The modern SaaS team is often drowning in data but starving for insight. Despite having access to endless analytics and user recordings, between 70% and 95% of all new products still fail. This systemic failure occurs because teams rely on “what” users are doing—surface-level “petals” of behavior—while ignoring the “roots” of causality that drive a customer to switch solutions. To build a predictably successful product, your SaaS needs more than a roadmap; it needs a Job Inventory: a structured, stable system of record for human progress.
The Crisis of “Fuzzy” Feedback
The most intimidating point of building a product is standing on the abyss of the unknown, where you see everything and nothing at the same time. Most founders try to bridge this gap by asking customers what they want, but this is a trap. Customers can tell you about their struggles, but they cannot tell you what to do about them. They don’t understand systems thinking, engineering costs, or the long-term implications of their own desires.
Furthermore, traditional feedback—like “the UI is confusing”—is often a “garbage question” that yields “garbage data”. Advanced Jobs-to-be-Done (AJTBD) solves this by defining a Need not as a feature request, but as a Desired Outcome: a specific metric customers use to measure success when executing a job.
Building Your Job Inventory: 50 to 150 Metrics
A core functional job—the stable, solution-agnostic reason your market exists—is not a single task; it is a transformation process. To innovate with precision, you must deconstruct this process into a Job Inventory of 50 to 150 desired outcome statements.
These statements must follow a strict syntax to remain stable over time: [Direction] + [Metric] + [Object of Control] + [Context]. For example: “Minimize the time it takes to summarize conference insights for sharing with colleagues”. While technologies (solutions) are fluid and change rapidly, these underlying metrics of value remain stable for decades.

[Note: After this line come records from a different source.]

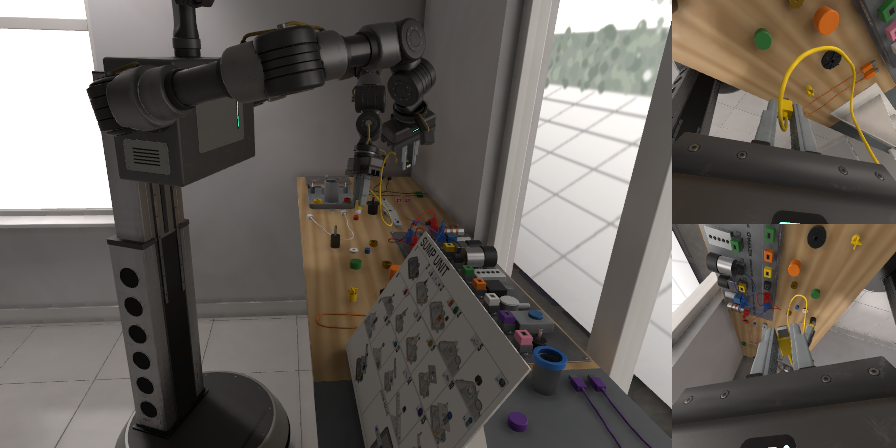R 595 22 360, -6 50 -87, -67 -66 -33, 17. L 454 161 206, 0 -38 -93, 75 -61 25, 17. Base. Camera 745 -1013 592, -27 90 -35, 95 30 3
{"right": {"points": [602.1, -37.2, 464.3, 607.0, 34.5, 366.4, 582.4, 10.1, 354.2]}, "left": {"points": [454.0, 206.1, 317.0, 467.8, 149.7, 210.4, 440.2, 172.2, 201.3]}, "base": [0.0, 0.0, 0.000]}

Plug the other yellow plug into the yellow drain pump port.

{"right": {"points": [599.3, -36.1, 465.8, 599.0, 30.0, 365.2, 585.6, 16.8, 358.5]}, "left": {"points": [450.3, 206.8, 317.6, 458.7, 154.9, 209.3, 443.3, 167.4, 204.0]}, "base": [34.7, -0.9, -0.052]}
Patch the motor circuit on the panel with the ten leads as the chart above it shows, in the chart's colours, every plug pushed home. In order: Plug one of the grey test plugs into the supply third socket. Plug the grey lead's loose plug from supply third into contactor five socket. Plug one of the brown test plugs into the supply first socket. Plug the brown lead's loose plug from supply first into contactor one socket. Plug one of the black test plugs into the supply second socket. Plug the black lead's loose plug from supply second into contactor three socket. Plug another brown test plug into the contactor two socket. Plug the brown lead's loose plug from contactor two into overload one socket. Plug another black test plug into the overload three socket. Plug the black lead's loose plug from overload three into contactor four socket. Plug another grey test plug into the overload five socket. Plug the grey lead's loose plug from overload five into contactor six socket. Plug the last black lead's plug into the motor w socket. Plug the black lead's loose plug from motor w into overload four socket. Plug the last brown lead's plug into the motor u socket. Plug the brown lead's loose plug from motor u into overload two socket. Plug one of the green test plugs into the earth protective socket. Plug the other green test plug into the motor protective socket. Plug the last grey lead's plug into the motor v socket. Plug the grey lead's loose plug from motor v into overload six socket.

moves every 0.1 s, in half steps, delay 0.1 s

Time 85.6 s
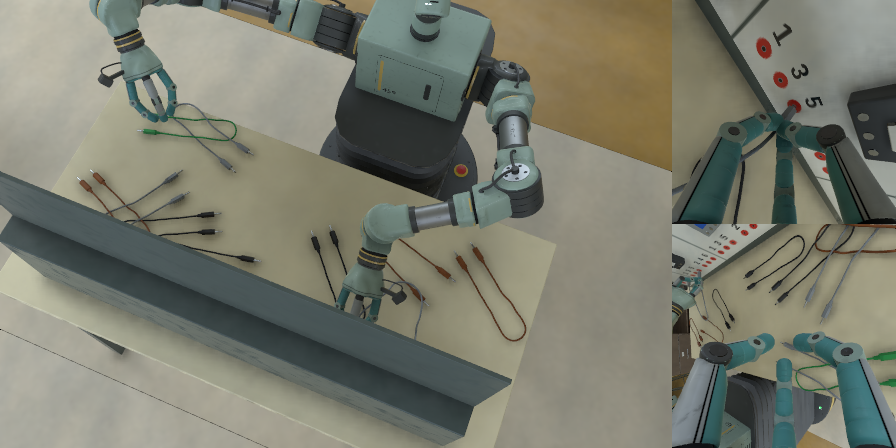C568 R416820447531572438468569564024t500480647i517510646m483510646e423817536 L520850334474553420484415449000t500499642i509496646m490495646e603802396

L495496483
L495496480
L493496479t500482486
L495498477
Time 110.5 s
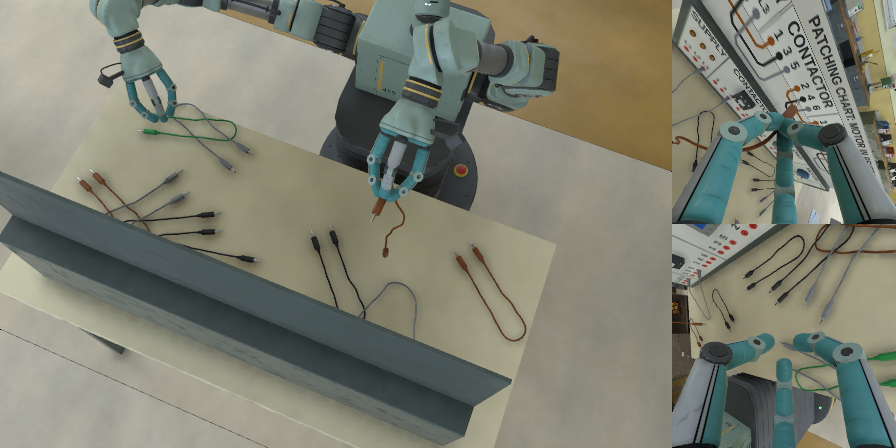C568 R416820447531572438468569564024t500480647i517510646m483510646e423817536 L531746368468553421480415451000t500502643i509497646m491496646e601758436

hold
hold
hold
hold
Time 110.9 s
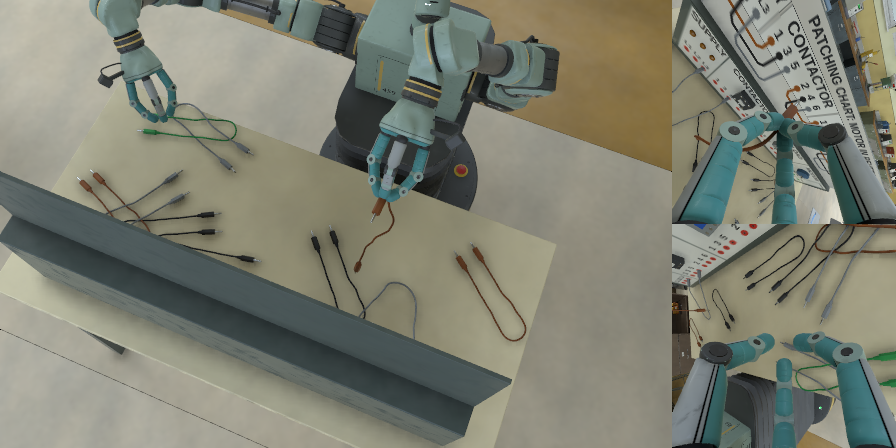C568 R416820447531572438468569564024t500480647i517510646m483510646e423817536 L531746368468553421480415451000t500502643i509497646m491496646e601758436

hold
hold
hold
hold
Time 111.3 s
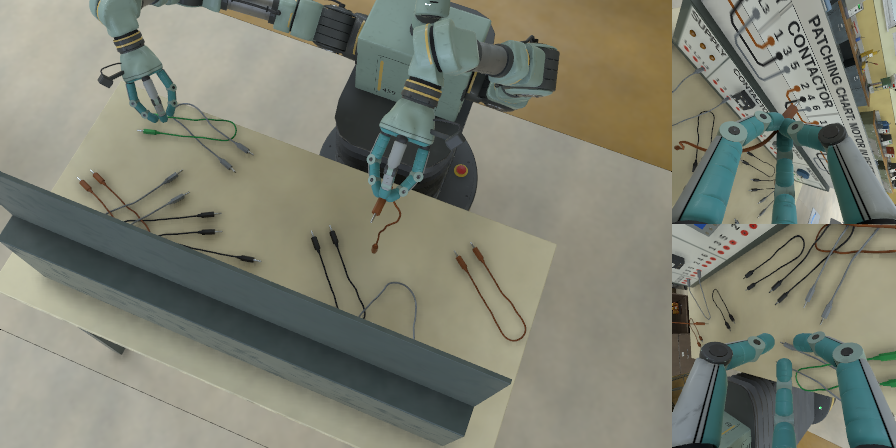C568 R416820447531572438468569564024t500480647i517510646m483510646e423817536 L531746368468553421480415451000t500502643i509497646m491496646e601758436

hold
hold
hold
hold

The Universal Job Map: Diagnostic Architecture
Managing this inventory requires a structural framework. AJTBD utilizes the Universal Job Map, which deconstructs any functional goal into eight predictable stages: Define, Locate, Prepare, Confirm, Execute, Monitor, Modify, and Conclude.

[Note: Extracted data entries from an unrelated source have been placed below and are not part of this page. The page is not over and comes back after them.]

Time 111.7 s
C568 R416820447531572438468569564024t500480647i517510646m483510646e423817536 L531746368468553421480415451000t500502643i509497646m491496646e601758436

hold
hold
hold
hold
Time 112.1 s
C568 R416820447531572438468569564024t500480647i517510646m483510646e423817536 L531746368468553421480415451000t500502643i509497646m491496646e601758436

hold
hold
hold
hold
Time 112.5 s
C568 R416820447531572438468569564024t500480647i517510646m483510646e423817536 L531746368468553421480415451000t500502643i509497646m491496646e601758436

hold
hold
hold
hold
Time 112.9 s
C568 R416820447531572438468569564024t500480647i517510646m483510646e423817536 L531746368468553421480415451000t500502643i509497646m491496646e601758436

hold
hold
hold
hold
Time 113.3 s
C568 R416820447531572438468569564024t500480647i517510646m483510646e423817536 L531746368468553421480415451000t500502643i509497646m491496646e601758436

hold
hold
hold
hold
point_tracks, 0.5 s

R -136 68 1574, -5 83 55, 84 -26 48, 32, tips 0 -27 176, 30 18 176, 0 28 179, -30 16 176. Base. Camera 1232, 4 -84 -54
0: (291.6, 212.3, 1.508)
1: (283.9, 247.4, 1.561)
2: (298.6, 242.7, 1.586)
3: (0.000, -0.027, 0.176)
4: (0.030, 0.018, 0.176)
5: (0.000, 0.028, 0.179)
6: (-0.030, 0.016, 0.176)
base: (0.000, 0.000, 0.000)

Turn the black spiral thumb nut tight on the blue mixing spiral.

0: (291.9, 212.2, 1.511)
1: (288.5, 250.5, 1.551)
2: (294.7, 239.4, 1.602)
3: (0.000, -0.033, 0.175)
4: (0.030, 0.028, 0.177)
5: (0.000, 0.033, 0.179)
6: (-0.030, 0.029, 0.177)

Most SaaS products suffer from “solution myopia,” focusing only on the “Execute” step. However, true disruption often happens in the “logistical” stages (Product Jobs), such as automating the preparation of data or simplifying acquisition. If your software can “murder” a step—meaning the customer no longer has to perform it at all—you provide a ten-fold improvement in energy efficiency.

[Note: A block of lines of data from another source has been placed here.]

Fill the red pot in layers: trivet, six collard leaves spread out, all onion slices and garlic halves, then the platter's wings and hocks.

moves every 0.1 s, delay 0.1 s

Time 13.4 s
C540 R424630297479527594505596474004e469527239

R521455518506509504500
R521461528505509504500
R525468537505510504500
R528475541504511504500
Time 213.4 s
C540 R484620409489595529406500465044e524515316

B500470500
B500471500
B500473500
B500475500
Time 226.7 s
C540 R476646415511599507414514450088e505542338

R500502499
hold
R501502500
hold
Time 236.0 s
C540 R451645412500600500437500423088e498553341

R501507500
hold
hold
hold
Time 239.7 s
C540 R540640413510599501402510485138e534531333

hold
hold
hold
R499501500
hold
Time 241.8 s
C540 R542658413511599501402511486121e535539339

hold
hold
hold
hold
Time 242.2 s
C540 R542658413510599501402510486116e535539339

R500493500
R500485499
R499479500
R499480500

The Causal Amplifier: Connecting Function to Identity
A specialized research SaaS doesn’t just store these jobs in a list; it maps their Cross-Level Connections. The JTBD Pyramid reveals that human motivation is layered:
- Product Jobs (Level 1): Practical, hands-on tasks.
- Core Jobs (Level 2): The functional goal independent of any tool.
- Role Identity Jobs (Level 3): Who I am trying to be (e.g., “I am a creator”).
- Image Identity Jobs (Level 4): How I want to be seen.
- Emotional Jobs (Level 5): How I want to feel in the moment.
Using a Causal Amplifier Map, teams can see how solving a mundane setup issue (Level 1) “amplifies” the user’s confidence (Level 5) and reinforces their self-image as a “resourceful professional” (Level 4). When a product supports identity and affirmations, it becomes a “character in the customer’s story,” driving devotion rather than just functional loyalty.
Strategic Focus: Selecting Your Innovation Profile
Not all jobs are created equal. To avoid the “feature treadmill,” your SaaS must adopt a clear Innovation Profile—a strategic posture based on which level of the Pyramid is currently most underserved:
- Product Innovation: Focus on Level 1 to remove friction and lower churn.
- Core Innovation: Focus on Level 2 to achieve the functional outcome more effectively.
- Identity Empowerment: Focus on Levels 3 and 4 to help users express their professional or personal identity.
By prioritizing High-Leverage Jobs—those that create ripple effects across the entire Pyramid—your team can make confident, data-backed decisions that lead to an 86% success rate, five times better than the industry average.
Success is not a numbers game of ideas; it is a game of knowing which metrics your customers are using to measure progress. By architecting your research as a System of Record for Progress, you move from building bloated software to building a vital partner in your customer’s journey of becoming.